October 20, 2015

Studies Reveal a Unified Approach to Combating Several Bacterial Diseases

The Corynebacterium diphtheria MdbA enzyme’s thiol-disulfide oxidoreductase fold
is shown as arrows and two flanking helices in the lower part of the image. Protein
components of the enzyme’s active site are depicted as spheres. The electrostatic
potentials across the surface of the molecule are shown as semitransparent features,
with blue and red shading representing positive and negative potentials, respectively.

(October 20, 2015)  Researchers at the University of Texas, the University of Connecticut, and the U.S. Department of Energy's (DOE's) Argonne National Laboratory have discovered structural similarities among bacteria of various types that create the possibility of using similar approaches to fight the infections they cause.

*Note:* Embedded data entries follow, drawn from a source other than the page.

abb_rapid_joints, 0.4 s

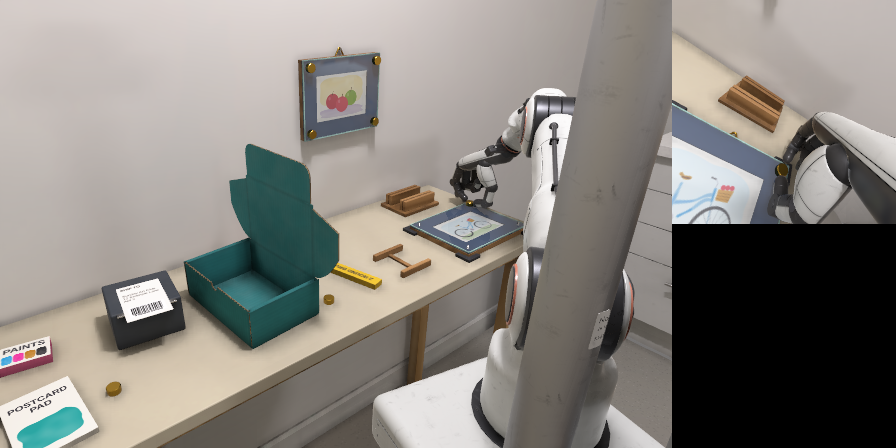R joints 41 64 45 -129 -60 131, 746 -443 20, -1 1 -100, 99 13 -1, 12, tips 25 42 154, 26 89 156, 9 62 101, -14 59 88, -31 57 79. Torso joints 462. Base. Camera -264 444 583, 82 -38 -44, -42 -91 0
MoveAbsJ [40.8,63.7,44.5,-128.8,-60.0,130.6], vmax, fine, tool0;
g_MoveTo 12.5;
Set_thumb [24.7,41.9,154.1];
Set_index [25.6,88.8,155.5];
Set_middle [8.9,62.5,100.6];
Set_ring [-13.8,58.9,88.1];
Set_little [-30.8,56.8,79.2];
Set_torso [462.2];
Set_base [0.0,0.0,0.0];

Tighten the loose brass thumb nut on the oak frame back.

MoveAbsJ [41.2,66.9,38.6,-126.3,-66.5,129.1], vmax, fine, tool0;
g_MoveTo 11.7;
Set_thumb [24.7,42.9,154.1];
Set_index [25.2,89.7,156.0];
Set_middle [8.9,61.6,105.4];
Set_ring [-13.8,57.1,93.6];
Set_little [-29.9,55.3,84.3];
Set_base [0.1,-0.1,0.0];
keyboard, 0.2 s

The research began by studying Actinomyces bacteria, which commonly cause oral abscesses and gum tissue infections. As it happens, the most odious species of this type must rely on Actinomyces oris (A. oris) bacteria to make attachments to mouth tissues. In this way, the researchers were led to study how A. oris bacteria make their crucial attachments.

Bacteria secrete a wide variety of proteins, which are large, complex molecules whose ability to recognize and interact with other molecules depends critically on how they fold to become three-dimensional structures with active sites. A. oris bacteria attach to bodily cells and other bacteria by means of two types of protein composites: one type permits the bacteria to adhere to tooth surfaces, and the other is crucial for forming biofilms and bacterial colonies on gum tissues. These stubby hair-like proteins are assembled outside an A. oris bacterium's cell wall using protein pieces secreted in their unfolded, and therefore useless, state. The purpose of the research was to learn enough about how the pieces, called pili proteins, fold upon assembly to formulate antibiotic strategies for disrupting the folding process.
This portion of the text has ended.